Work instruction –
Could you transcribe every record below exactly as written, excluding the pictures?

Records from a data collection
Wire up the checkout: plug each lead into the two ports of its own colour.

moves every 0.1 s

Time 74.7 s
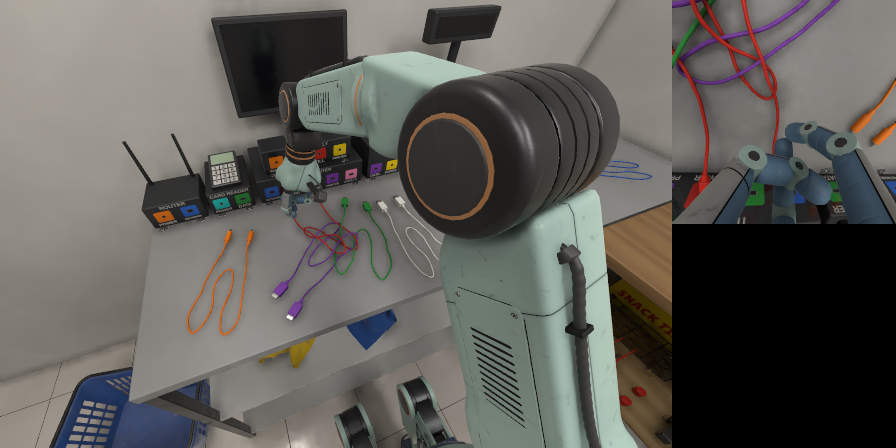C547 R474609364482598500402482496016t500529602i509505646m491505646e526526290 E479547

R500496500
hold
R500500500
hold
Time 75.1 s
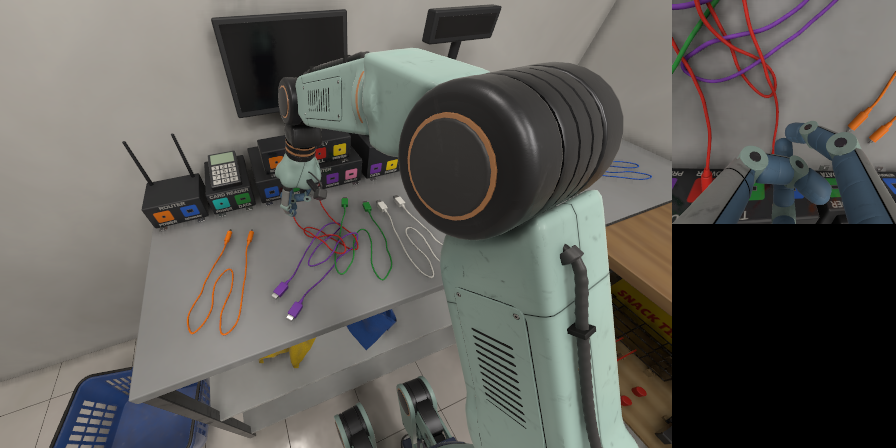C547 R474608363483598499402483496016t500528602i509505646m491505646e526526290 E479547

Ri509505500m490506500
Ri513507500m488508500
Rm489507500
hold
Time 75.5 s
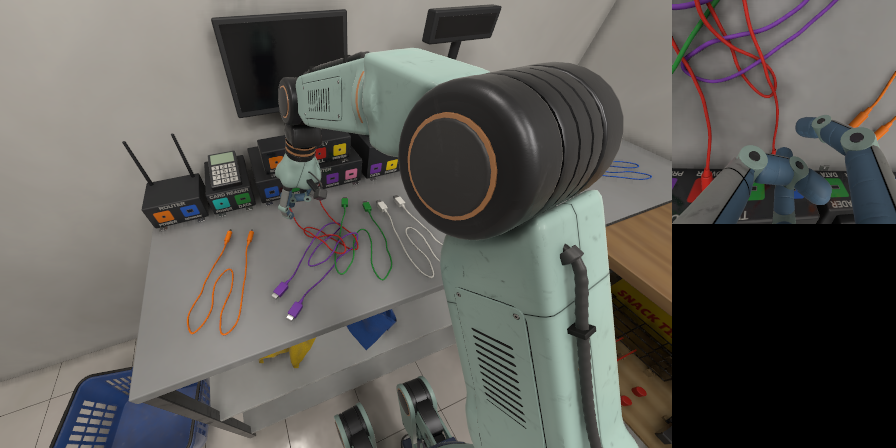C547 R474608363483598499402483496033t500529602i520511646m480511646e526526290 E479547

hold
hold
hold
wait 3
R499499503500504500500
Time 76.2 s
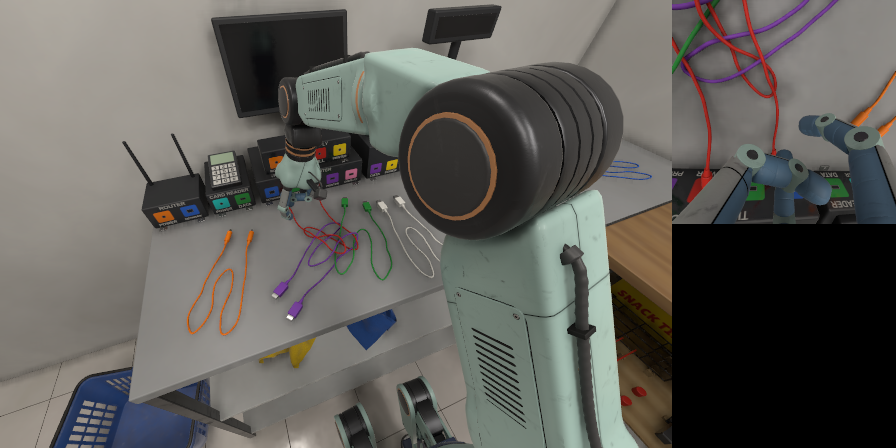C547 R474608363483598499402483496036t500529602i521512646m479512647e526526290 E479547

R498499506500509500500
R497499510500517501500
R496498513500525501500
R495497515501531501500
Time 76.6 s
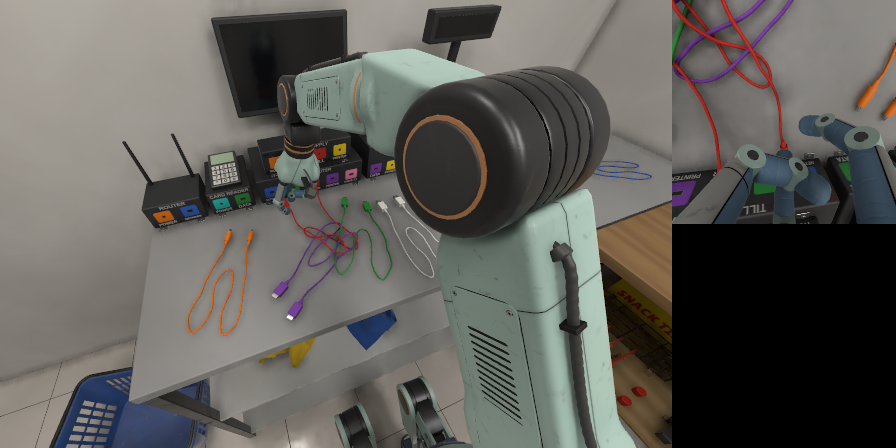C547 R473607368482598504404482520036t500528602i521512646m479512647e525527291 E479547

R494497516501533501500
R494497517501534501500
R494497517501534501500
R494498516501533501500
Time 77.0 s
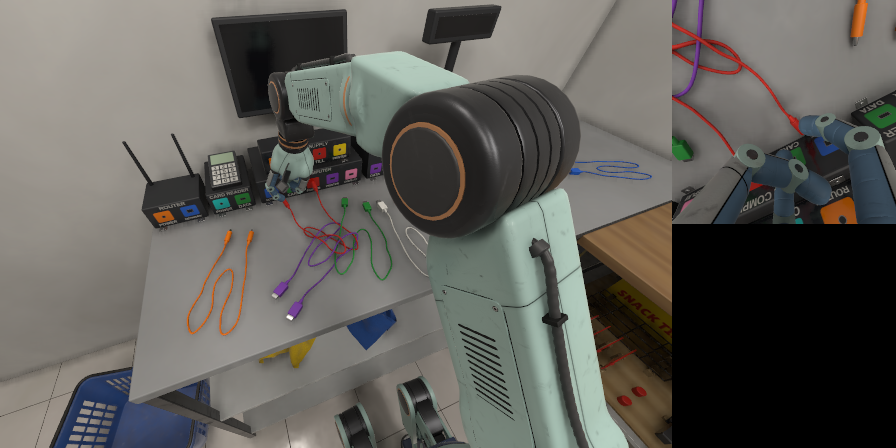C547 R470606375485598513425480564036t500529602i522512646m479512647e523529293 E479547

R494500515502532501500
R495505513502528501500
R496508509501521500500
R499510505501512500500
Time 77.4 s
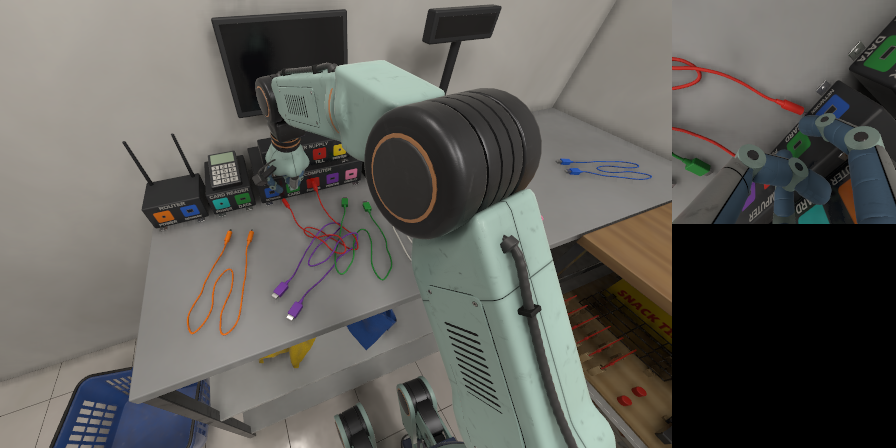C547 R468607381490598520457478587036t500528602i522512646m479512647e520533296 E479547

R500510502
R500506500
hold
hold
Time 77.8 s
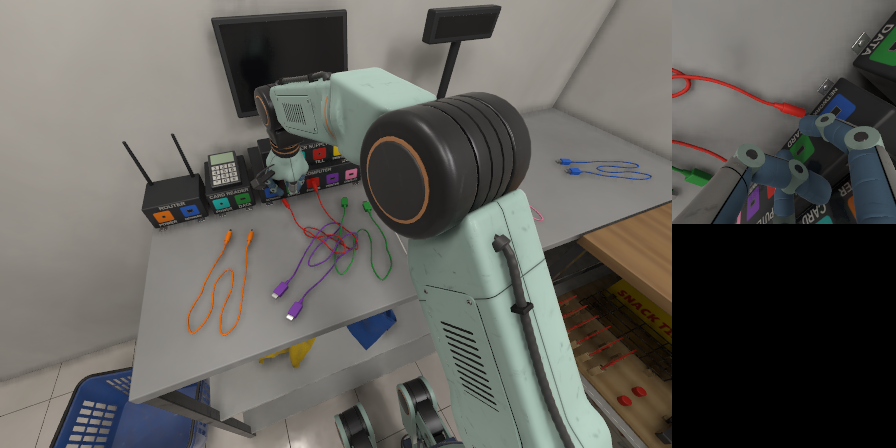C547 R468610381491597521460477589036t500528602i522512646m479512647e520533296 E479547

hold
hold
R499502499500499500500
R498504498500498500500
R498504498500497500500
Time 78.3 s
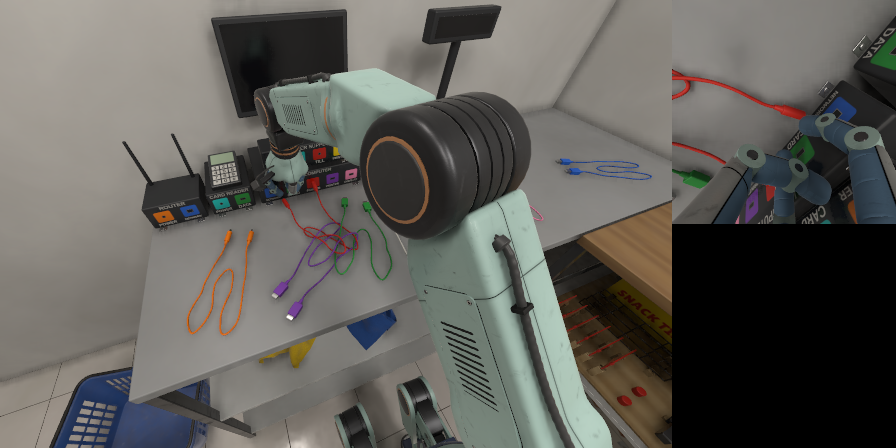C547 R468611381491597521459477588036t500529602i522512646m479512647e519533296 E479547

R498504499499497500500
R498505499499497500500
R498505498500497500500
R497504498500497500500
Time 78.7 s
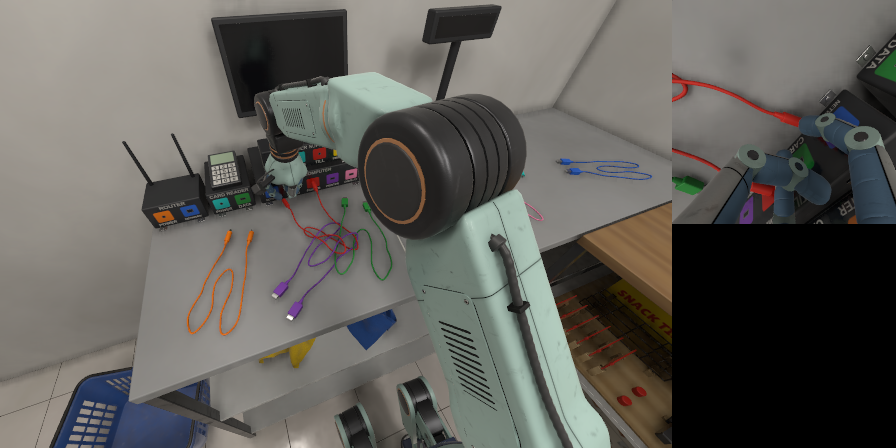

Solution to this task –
Wire up the checkout: plug each lead into the two ports of its own colour.

moves every 0.1 s

Time 74.7 s
C547 R474609364482598500402482496016t500529602i509505646m491505646e526526290 E479547

R500496500
hold
R500500500
hold
Time 75.1 s
C547 R474608363483598499402483496016t500528602i509505646m491505646e526526290 E479547

Ri509505500m490506500
Ri513507500m488508500
Rm489507500
hold
Time 75.5 s
C547 R474608363483598499402483496033t500529602i520511646m480511646e526526290 E479547

hold
hold
hold
wait 3
R499499503500504500500
Time 76.2 s
C547 R474608363483598499402483496036t500529602i521512646m479512647e526526290 E479547

R498499506500509500500
R497499510500517501500
R496498513500525501500
R495497515501531501500
Time 76.6 s
C547 R473607368482598504404482520036t500528602i521512646m479512647e525527291 E479547

R494497516501533501500
R494497517501534501500
R494497517501534501500
R494498516501533501500
Time 77.0 s
C547 R470606375485598513425480564036t500529602i522512646m479512647e523529293 E479547

R494500515502532501500
R495505513502528501500
R496508509501521500500
R499510505501512500500
Time 77.4 s
C547 R468607381490598520457478587036t500528602i522512646m479512647e520533296 E479547

R500510502
R500506500
hold
hold
Time 77.8 s
C547 R468610381491597521460477589036t500528602i522512646m479512647e520533296 E479547

hold
hold
R499502499500499500500
R498504498500498500500
R498504498500497500500
Time 78.3 s
C547 R468611381491597521459477588036t500529602i522512646m479512647e519533296 E479547

R498504499499497500500
R498505499499497500500
R498505498500497500500
R497504498500497500500
Time 78.7 s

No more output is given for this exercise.